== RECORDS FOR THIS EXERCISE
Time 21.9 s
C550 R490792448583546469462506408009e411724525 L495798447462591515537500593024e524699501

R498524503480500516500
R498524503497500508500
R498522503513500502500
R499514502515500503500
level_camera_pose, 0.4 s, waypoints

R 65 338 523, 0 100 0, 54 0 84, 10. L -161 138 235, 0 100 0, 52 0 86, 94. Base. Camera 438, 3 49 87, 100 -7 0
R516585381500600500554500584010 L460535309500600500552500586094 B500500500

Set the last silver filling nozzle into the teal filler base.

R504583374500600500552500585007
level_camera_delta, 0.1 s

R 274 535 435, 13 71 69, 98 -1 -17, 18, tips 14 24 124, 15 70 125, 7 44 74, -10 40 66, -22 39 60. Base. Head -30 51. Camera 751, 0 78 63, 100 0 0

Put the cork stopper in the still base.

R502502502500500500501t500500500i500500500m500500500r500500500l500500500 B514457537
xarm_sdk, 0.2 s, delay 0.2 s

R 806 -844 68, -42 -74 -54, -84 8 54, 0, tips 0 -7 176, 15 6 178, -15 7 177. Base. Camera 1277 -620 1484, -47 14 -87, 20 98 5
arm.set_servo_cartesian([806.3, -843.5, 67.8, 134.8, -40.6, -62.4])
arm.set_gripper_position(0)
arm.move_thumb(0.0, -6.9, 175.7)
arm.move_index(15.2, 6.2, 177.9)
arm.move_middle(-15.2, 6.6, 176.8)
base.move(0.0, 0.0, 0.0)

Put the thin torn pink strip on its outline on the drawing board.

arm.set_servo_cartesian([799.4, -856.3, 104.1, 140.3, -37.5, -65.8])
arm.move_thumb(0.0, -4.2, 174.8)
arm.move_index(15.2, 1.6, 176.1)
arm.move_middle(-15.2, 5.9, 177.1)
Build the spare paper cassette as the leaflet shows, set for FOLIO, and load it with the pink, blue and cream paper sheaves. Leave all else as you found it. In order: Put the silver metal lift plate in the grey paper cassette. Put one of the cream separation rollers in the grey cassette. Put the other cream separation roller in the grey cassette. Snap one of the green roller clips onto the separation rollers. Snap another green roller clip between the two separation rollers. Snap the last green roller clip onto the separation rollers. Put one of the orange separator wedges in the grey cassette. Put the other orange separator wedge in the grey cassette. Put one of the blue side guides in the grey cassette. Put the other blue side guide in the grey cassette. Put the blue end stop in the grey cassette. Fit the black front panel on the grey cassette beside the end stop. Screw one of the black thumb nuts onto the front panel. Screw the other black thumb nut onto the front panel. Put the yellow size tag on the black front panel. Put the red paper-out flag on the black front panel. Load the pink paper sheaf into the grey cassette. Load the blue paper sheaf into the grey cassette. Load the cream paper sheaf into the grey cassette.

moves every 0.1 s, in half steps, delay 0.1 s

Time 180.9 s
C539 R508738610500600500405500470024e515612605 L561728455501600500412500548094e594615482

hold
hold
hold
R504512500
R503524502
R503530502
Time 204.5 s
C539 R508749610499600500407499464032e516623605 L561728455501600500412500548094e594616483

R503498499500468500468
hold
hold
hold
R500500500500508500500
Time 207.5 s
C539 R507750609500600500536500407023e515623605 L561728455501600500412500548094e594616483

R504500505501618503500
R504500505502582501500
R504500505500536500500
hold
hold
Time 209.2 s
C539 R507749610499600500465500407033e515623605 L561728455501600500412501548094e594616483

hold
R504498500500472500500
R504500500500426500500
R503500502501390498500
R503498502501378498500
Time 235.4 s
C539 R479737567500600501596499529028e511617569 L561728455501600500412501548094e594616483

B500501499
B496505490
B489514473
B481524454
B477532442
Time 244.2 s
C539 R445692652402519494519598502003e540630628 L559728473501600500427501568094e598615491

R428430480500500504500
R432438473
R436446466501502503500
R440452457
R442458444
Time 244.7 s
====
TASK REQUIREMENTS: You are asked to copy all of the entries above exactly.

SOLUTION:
Time 21.9 s
C550 R490792448583546469462506408009e411724525 L495798447462591515537500593024e524699501

R498524503480500516500
R498524503497500508500
R498522503513500502500
R499514502515500503500
level_camera_pose, 0.4 s, waypoints

R 65 338 523, 0 100 0, 54 0 84, 10. L -161 138 235, 0 100 0, 52 0 86, 94. Base. Camera 438, 3 49 87, 100 -7 0
R516585381500600500554500584010 L460535309500600500552500586094 B500500500

Set the last silver filling nozzle into the teal filler base.

R504583374500600500552500585007
level_camera_delta, 0.1 s

R 274 535 435, 13 71 69, 98 -1 -17, 18, tips 14 24 124, 15 70 125, 7 44 74, -10 40 66, -22 39 60. Base. Head -30 51. Camera 751, 0 78 63, 100 0 0

Put the cork stopper in the still base.

R502502502500500500501t500500500i500500500m500500500r500500500l500500500 B514457537
xarm_sdk, 0.2 s, delay 0.2 s

R 806 -844 68, -42 -74 -54, -84 8 54, 0, tips 0 -7 176, 15 6 178, -15 7 177. Base. Camera 1277 -620 1484, -47 14 -87, 20 98 5
arm.set_servo_cartesian([806.3, -843.5, 67.8, 134.8, -40.6, -62.4])
arm.set_gripper_position(0)
arm.move_thumb(0.0, -6.9, 175.7)
arm.move_index(15.2, 6.2, 177.9)
arm.move_middle(-15.2, 6.6, 176.8)
base.move(0.0, 0.0, 0.0)

Put the thin torn pink strip on its outline on the drawing board.

arm.set_servo_cartesian([799.4, -856.3, 104.1, 140.3, -37.5, -65.8])
arm.move_thumb(0.0, -4.2, 174.8)
arm.move_index(15.2, 1.6, 176.1)
arm.move_middle(-15.2, 5.9, 177.1)
Build the spare paper cassette as the leaflet shows, set for FOLIO, and load it with the pink, blue and cream paper sheaves. Leave all else as you found it. In order: Put the silver metal lift plate in the grey paper cassette. Put one of the cream separation rollers in the grey cassette. Put the other cream separation roller in the grey cassette. Snap one of the green roller clips onto the separation rollers. Snap another green roller clip between the two separation rollers. Snap the last green roller clip onto the separation rollers. Put one of the orange separator wedges in the grey cassette. Put the other orange separator wedge in the grey cassette. Put one of the blue side guides in the grey cassette. Put the other blue side guide in the grey cassette. Put the blue end stop in the grey cassette. Fit the black front panel on the grey cassette beside the end stop. Screw one of the black thumb nuts onto the front panel. Screw the other black thumb nut onto the front panel. Put the yellow size tag on the black front panel. Put the red paper-out flag on the black front panel. Load the pink paper sheaf into the grey cassette. Load the blue paper sheaf into the grey cassette. Load the cream paper sheaf into the grey cassette.

moves every 0.1 s, in half steps, delay 0.1 s

Time 180.9 s
C539 R508738610500600500405500470024e515612605 L561728455501600500412500548094e594615482

hold
hold
hold
R504512500
R503524502
R503530502
Time 204.5 s
C539 R508749610499600500407499464032e516623605 L561728455501600500412500548094e594616483

R503498499500468500468
hold
hold
hold
R500500500500508500500
Time 207.5 s
C539 R507750609500600500536500407023e515623605 L561728455501600500412500548094e594616483

R504500505501618503500
R504500505502582501500
R504500505500536500500
hold
hold
Time 209.2 s
C539 R507749610499600500465500407033e515623605 L561728455501600500412501548094e594616483

hold
R504498500500472500500
R504500500500426500500
R503500502501390498500
R503498502501378498500
Time 235.4 s
C539 R479737567500600501596499529028e511617569 L561728455501600500412501548094e594616483

B500501499
B496505490
B489514473
B481524454
B477532442
Time 244.2 s
C539 R445692652402519494519598502003e540630628 L559728473501600500427501568094e598615491

R428430480500500504500
R432438473
R436446466501502503500
R440452457
R442458444
Time 244.7 s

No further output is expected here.